その責務から逃げるつもりはございません」


室内に、わずかな静寂が落ちた。

やがて先代公爵が立ち上がる。


「……見極めさせてもらおう」


拒絶でも承認でもない。

試すという宣言だけを残し、夫妻は退出した。


扉が閉まると、張り詰めていた空気がようやく緩む。


ディートリヒは変わらぬ表情のまま言った。


「想定内だ」


その声音は冷静だったが、机に置かれた指先にはわずかに力がこもっている。


やがて夜が訪れる。

私室に戻ると、昼間の緊張は静かな闇に溶けていた。


扉が閉まった瞬間、リリアーナの手首が引き寄せられる。

背が壁に触れ、距離が一気に縮まった。


「……父の前で、少しも揺れなかったな」


低く、熱を帯びた声。


「揺れません」


「強いな」


彼の指が顎に触れ、顔を上げさせる。


「だが覚えておけ。

誰に何を言われようと、お前を手放す気はない」


瞳が鋭く光る。


「父でも、王でもだ」


息が触れ合うほどの距離。


「私は当主だ。
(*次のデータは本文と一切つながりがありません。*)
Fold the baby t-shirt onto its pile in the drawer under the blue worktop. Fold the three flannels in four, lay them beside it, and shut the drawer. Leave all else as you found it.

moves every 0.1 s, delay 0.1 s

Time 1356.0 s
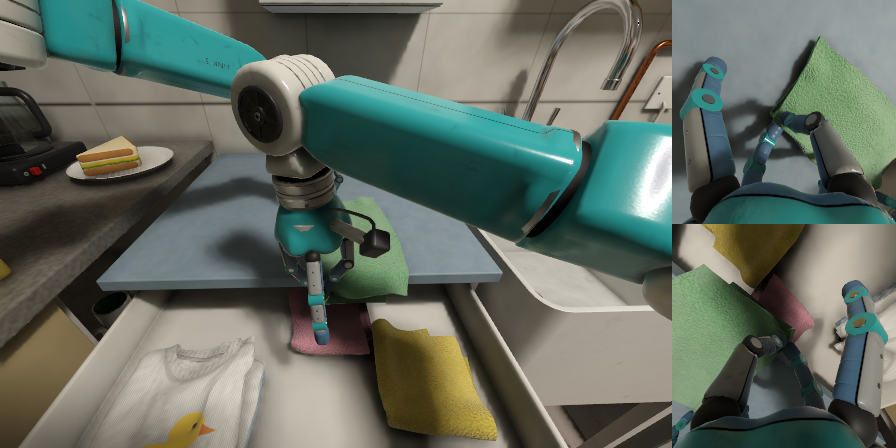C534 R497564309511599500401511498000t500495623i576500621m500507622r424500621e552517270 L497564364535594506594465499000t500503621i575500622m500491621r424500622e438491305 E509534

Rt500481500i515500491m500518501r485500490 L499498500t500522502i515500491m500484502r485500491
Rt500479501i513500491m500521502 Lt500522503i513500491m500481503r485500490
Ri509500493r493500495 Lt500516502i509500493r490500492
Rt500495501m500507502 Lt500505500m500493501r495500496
守ると決めたものは、守り抜く」


それは独占にも似た言葉だった。


だが同時に、揺るがぬ覚悟でもある。


その強さに包まれながら、リリアーナの胸の奥には小さな波紋が広がっていた。


彼の覚悟は重い。

あまりにも重い。


そのすべてを受け止められるのか――


答えの出ない問いが、静かに芽生えていた。